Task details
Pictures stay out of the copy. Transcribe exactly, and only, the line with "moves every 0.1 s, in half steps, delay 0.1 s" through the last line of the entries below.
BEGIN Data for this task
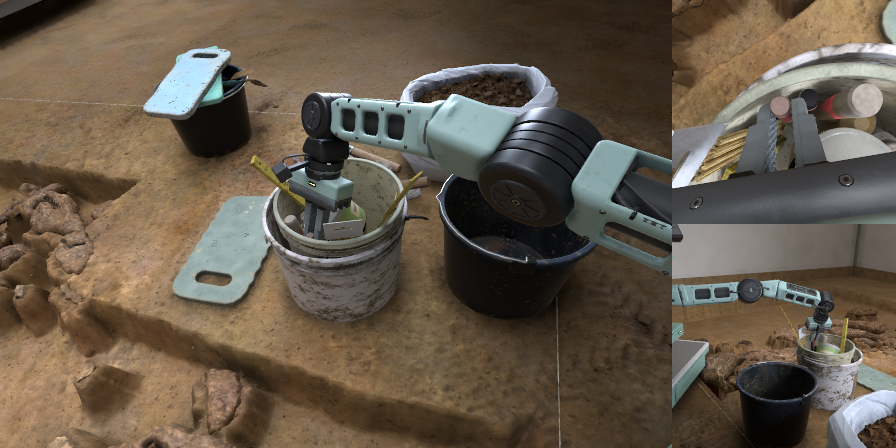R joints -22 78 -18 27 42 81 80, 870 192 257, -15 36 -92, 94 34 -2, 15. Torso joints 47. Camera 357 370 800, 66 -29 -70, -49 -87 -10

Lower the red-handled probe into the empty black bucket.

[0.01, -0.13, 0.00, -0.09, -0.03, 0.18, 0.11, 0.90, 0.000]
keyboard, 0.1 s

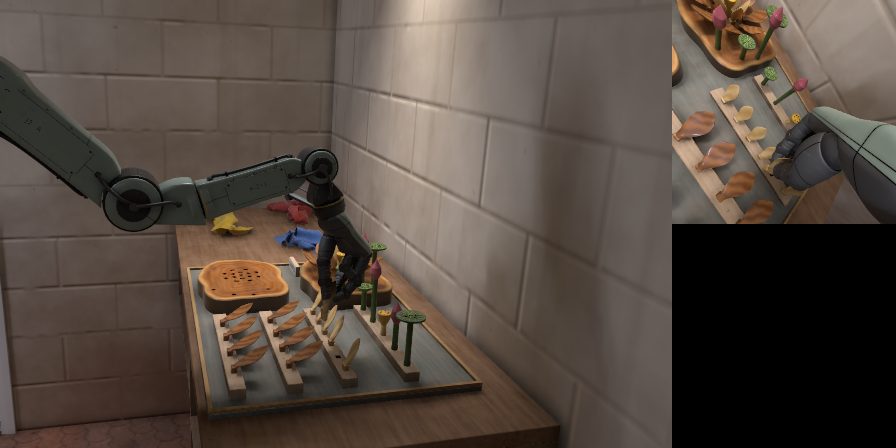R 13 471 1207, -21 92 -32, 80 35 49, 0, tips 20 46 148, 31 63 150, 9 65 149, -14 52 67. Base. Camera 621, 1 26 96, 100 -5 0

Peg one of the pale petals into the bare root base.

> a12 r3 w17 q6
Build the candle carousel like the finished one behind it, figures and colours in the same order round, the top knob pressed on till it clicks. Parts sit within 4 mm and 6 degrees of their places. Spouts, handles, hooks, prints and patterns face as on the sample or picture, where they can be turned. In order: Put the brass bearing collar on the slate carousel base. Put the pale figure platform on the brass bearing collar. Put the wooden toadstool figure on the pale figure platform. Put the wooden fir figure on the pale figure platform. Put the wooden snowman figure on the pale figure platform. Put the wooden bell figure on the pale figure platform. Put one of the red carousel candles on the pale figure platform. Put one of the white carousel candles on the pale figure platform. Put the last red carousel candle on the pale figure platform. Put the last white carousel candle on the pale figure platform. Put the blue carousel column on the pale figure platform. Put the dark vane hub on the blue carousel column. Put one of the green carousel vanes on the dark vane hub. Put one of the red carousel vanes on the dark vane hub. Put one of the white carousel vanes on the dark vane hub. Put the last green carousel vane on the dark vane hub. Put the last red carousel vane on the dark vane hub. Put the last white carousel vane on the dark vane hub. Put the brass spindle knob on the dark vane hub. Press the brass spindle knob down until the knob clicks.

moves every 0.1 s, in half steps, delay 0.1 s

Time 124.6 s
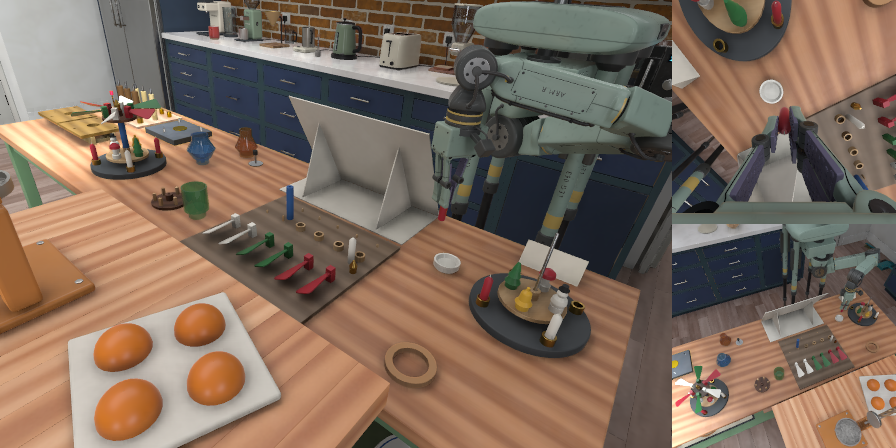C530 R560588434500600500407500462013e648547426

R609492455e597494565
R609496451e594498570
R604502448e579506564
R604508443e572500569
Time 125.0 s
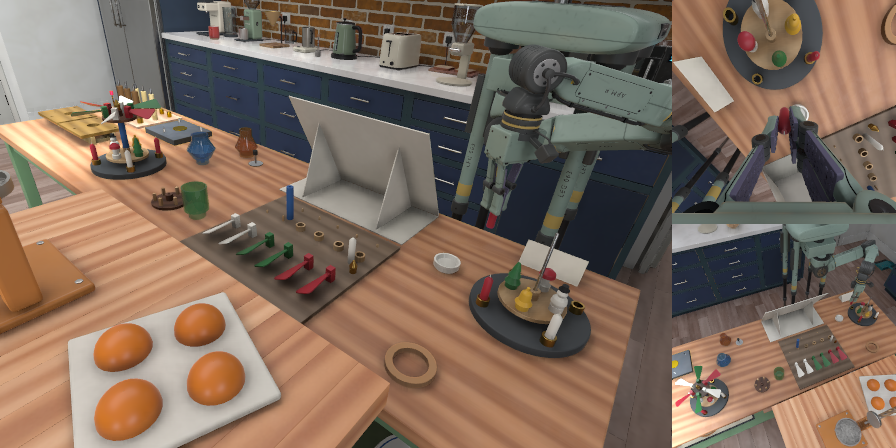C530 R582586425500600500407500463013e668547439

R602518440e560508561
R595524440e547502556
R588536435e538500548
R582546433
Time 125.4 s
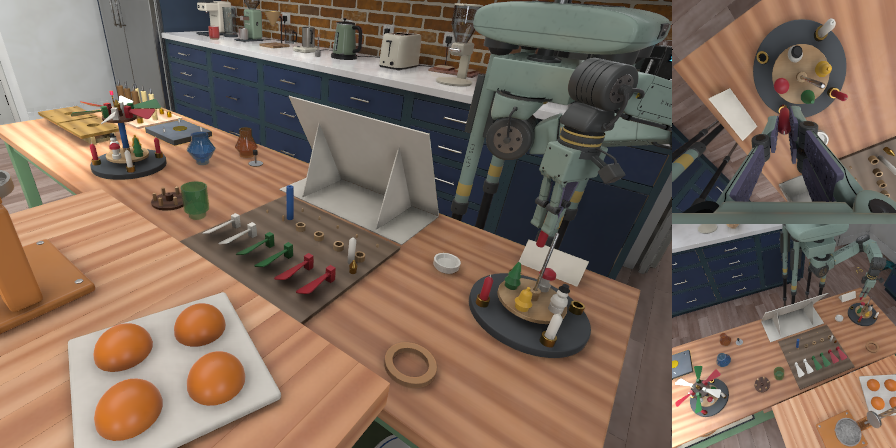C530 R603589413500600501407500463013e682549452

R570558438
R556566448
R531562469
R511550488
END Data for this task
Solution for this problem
moves every 0.1 s, in half steps, delay 0.1 s

Time 124.6 s
C530 R560588434500600500407500462013e648547426

R609492455e597494565
R609496451e594498570
R604502448e579506564
R604508443e572500569
Time 125.0 s
C530 R582586425500600500407500463013e668547439

R602518440e560508561
R595524440e547502556
R588536435e538500548
R582546433
Time 125.4 s
C530 R603589413500600501407500463013e682549452

R570558438
R556566448
R531562469
R511550488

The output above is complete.